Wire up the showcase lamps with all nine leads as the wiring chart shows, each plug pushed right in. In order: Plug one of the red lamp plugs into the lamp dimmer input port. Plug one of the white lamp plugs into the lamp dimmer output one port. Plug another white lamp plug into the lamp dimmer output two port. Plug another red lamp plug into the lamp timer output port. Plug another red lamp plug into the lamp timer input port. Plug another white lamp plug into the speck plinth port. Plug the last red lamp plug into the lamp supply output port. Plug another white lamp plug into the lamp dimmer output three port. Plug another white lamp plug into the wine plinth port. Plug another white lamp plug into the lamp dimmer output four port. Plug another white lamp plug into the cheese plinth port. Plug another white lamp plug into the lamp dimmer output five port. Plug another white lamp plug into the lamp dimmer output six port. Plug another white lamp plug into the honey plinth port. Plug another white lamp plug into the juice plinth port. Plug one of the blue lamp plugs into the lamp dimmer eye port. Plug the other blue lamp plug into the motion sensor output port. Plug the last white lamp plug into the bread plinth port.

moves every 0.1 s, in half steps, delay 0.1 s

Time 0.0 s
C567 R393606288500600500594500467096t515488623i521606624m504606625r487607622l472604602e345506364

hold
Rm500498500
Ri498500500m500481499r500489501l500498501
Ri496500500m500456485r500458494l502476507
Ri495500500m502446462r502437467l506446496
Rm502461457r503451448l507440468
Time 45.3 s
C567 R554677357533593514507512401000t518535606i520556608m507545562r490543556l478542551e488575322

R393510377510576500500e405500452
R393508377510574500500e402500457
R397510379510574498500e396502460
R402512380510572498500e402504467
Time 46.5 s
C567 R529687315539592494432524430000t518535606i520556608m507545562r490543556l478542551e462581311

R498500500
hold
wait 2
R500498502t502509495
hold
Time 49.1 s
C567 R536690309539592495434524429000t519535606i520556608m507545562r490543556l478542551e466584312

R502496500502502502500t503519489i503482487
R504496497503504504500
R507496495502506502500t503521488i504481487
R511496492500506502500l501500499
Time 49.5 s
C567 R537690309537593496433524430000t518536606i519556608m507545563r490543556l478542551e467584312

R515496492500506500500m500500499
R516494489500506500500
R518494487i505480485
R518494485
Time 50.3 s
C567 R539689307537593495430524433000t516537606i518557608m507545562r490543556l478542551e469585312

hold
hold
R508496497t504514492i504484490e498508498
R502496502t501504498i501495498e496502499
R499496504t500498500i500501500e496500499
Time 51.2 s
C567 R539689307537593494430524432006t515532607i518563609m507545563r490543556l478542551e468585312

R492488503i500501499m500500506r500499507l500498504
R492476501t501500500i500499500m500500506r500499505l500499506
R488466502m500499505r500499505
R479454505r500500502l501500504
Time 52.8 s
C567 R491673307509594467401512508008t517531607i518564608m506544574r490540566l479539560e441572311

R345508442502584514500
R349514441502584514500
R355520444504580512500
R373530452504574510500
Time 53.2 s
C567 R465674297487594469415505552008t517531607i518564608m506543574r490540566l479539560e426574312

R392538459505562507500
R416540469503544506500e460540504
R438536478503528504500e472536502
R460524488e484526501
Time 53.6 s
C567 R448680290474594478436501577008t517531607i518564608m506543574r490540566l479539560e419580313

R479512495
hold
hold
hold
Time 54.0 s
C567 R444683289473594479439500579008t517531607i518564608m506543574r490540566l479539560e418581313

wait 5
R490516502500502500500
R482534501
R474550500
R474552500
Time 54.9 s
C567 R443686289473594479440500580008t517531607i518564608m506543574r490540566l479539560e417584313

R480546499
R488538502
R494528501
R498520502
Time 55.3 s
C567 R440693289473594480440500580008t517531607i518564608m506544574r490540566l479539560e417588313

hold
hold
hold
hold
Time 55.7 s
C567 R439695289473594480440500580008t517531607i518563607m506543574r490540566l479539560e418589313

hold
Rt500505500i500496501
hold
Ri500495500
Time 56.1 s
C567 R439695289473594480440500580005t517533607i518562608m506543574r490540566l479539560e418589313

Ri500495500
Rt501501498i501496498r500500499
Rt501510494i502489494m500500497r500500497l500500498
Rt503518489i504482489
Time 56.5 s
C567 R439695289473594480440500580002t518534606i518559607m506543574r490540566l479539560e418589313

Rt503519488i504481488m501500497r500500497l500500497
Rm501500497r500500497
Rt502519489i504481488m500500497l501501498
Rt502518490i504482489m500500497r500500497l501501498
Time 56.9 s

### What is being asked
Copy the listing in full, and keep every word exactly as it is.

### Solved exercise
Wire up the showcase lamps with all nine leads as the wiring chart shows, each plug pushed right in. In order: Plug one of the red lamp plugs into the lamp dimmer input port. Plug one of the white lamp plugs into the lamp dimmer output one port. Plug another white lamp plug into the lamp dimmer output two port. Plug another red lamp plug into the lamp timer output port. Plug another red lamp plug into the lamp timer input port. Plug another white lamp plug into the speck plinth port. Plug the last red lamp plug into the lamp supply output port. Plug another white lamp plug into the lamp dimmer output three port. Plug another white lamp plug into the wine plinth port. Plug another white lamp plug into the lamp dimmer output four port. Plug another white lamp plug into the cheese plinth port. Plug another white lamp plug into the lamp dimmer output five port. Plug another white lamp plug into the lamp dimmer output six port. Plug another white lamp plug into the honey plinth port. Plug another white lamp plug into the juice plinth port. Plug one of the blue lamp plugs into the lamp dimmer eye port. Plug the other blue lamp plug into the motion sensor output port. Plug the last white lamp plug into the bread plinth port.

moves every 0.1 s, in half steps, delay 0.1 s

Time 0.0 s
C567 R393606288500600500594500467096t515488623i521606624m504606625r487607622l472604602e345506364

hold
Rm500498500
Ri498500500m500481499r500489501l500498501
Ri496500500m500456485r500458494l502476507
Ri495500500m502446462r502437467l506446496
Rm502461457r503451448l507440468
Time 45.3 s
C567 R554677357533593514507512401000t518535606i520556608m507545562r490543556l478542551e488575322

R393510377510576500500e405500452
R393508377510574500500e402500457
R397510379510574498500e396502460
R402512380510572498500e402504467
Time 46.5 s
C567 R529687315539592494432524430000t518535606i520556608m507545562r490543556l478542551e462581311

R498500500
hold
wait 2
R500498502t502509495
hold
Time 49.1 s
C567 R536690309539592495434524429000t519535606i520556608m507545562r490543556l478542551e466584312

R502496500502502502500t503519489i503482487
R504496497503504504500
R507496495502506502500t503521488i504481487
R511496492500506502500l501500499
Time 49.5 s
C567 R537690309537593496433524430000t518536606i519556608m507545563r490543556l478542551e467584312

R515496492500506500500m500500499
R516494489500506500500
R518494487i505480485
R518494485
Time 50.3 s
C567 R539689307537593495430524433000t516537606i518557608m507545562r490543556l478542551e469585312

hold
hold
R508496497t504514492i504484490e498508498
R502496502t501504498i501495498e496502499
R499496504t500498500i500501500e496500499
Time 51.2 s
C567 R539689307537593494430524432006t515532607i518563609m507545563r490543556l478542551e468585312

R492488503i500501499m500500506r500499507l500498504
R492476501t501500500i500499500m500500506r500499505l500499506
R488466502m500499505r500499505
R479454505r500500502l501500504
Time 52.8 s
C567 R491673307509594467401512508008t517531607i518564608m506544574r490540566l479539560e441572311

R345508442502584514500
R349514441502584514500
R355520444504580512500
R373530452504574510500
Time 53.2 s
C567 R465674297487594469415505552008t517531607i518564608m506543574r490540566l479539560e426574312

R392538459505562507500
R416540469503544506500e460540504
R438536478503528504500e472536502
R460524488e484526501
Time 53.6 s
C567 R448680290474594478436501577008t517531607i518564608m506543574r490540566l479539560e419580313

R479512495
hold
hold
hold
Time 54.0 s
C567 R444683289473594479439500579008t517531607i518564608m506543574r490540566l479539560e418581313

wait 5
R490516502500502500500
R482534501
R474550500
R474552500
Time 54.9 s
C567 R443686289473594479440500580008t517531607i518564608m506543574r490540566l479539560e417584313

R480546499
R488538502
R494528501
R498520502
Time 55.3 s
C567 R440693289473594480440500580008t517531607i518564608m506544574r490540566l479539560e417588313

hold
hold
hold
hold
Time 55.7 s
C567 R439695289473594480440500580008t517531607i518563607m506543574r490540566l479539560e418589313

hold
Rt500505500i500496501
hold
Ri500495500
Time 56.1 s
C567 R439695289473594480440500580005t517533607i518562608m506543574r490540566l479539560e418589313

Ri500495500
Rt501501498i501496498r500500499
Rt501510494i502489494m500500497r500500497l500500498
Rt503518489i504482489
Time 56.5 s
C567 R439695289473594480440500580002t518534606i518559607m506543574r490540566l479539560e418589313

Rt503519488i504481488m501500497r500500497l500500497
Rm501500497r500500497
Rt502519489i504481488m500500497l501501498
Rt502518490i504482489m500500497r500500497l501501498
Time 56.9 s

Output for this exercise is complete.